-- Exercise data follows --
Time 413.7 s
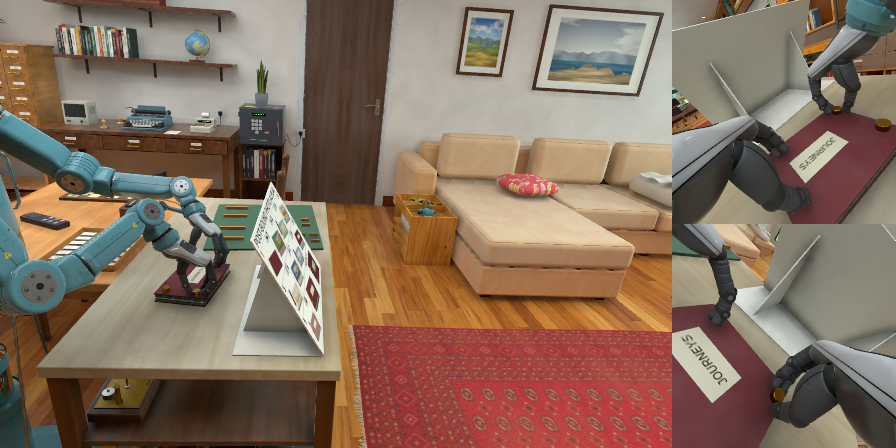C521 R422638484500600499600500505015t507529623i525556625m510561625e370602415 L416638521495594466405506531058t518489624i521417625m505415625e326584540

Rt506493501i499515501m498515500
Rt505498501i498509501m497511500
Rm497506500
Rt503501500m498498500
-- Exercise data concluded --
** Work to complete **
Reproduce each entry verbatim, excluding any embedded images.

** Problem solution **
Time 413.7 s
C521 R422638484500600499600500505015t507529623i525556625m510561625e370602415 L416638521495594466405506531058t518489624i521417625m505415625e326584540

Rt506493501i499515501m498515500
Rt505498501i498509501m497511500
Rm497506500
Rt503501500m498498500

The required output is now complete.